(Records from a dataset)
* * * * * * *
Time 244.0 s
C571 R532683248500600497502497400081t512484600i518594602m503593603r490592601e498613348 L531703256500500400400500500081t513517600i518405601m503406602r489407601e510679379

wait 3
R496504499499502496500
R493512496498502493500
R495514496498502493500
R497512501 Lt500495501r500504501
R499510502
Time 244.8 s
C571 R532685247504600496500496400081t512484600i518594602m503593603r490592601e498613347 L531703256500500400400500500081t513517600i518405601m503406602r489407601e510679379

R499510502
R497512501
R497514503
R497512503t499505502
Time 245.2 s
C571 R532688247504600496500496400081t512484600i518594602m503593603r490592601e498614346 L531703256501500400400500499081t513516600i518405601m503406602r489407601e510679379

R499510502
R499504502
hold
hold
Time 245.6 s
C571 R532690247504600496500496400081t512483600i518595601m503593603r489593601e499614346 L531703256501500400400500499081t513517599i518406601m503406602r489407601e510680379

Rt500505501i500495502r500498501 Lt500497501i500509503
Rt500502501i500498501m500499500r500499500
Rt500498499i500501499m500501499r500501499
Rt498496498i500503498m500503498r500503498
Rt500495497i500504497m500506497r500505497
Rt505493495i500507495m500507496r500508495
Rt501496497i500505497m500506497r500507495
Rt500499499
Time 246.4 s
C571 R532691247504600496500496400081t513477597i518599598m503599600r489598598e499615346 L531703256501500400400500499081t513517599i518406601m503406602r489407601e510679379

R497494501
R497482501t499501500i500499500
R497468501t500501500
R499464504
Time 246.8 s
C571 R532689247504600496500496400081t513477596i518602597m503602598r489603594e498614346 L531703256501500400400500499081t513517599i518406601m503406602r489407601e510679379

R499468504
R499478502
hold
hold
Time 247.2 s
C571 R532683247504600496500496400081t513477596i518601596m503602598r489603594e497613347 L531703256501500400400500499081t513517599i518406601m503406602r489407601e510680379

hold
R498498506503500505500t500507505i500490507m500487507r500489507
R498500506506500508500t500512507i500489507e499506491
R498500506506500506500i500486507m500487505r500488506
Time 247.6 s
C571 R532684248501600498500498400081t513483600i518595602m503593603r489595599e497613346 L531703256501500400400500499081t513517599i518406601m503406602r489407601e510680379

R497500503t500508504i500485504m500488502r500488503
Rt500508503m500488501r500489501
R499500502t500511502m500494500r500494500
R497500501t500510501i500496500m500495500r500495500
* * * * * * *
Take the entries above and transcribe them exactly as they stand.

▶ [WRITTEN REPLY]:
Time 244.0 s
C571 R532683248500600497502497400081t512484600i518594602m503593603r490592601e498613348 L531703256500500400400500500081t513517600i518405601m503406602r489407601e510679379

wait 3
R496504499499502496500
R493512496498502493500
R495514496498502493500
R497512501 Lt500495501r500504501
R499510502
Time 244.8 s
C571 R532685247504600496500496400081t512484600i518594602m503593603r490592601e498613347 L531703256500500400400500500081t513517600i518405601m503406602r489407601e510679379

R499510502
R497512501
R497514503
R497512503t499505502
Time 245.2 s
C571 R532688247504600496500496400081t512484600i518594602m503593603r490592601e498614346 L531703256501500400400500499081t513516600i518405601m503406602r489407601e510679379

R499510502
R499504502
hold
hold
Time 245.6 s
C571 R532690247504600496500496400081t512483600i518595601m503593603r489593601e499614346 L531703256501500400400500499081t513517599i518406601m503406602r489407601e510680379

Rt500505501i500495502r500498501 Lt500497501i500509503
Rt500502501i500498501m500499500r500499500
Rt500498499i500501499m500501499r500501499
Rt498496498i500503498m500503498r500503498
Rt500495497i500504497m500506497r500505497
Rt505493495i500507495m500507496r500508495
Rt501496497i500505497m500506497r500507495
Rt500499499
Time 246.4 s
C571 R532691247504600496500496400081t513477597i518599598m503599600r489598598e499615346 L531703256501500400400500499081t513517599i518406601m503406602r489407601e510679379

R497494501
R497482501t499501500i500499500
R497468501t500501500
R499464504
Time 246.8 s
C571 R532689247504600496500496400081t513477596i518602597m503602598r489603594e498614346 L531703256501500400400500499081t513517599i518406601m503406602r489407601e510679379

R499468504
R499478502
hold
hold
Time 247.2 s
C571 R532683247504600496500496400081t513477596i518601596m503602598r489603594e497613347 L531703256501500400400500499081t513517599i518406601m503406602r489407601e510680379

hold
R498498506503500505500t500507505i500490507m500487507r500489507
R498500506506500508500t500512507i500489507e499506491
R498500506506500506500i500486507m500487505r500488506
Time 247.6 s
C571 R532684248501600498500498400081t513483600i518595602m503593603r489595599e497613346 L531703256501500400400500499081t513517599i518406601m503406602r489407601e510680379

R497500503t500508504i500485504m500488502r500488503
Rt500508503m500488501r500489501
R499500502t500511502m500494500r500494500
R497500501t500510501i500496500m500495500r500495500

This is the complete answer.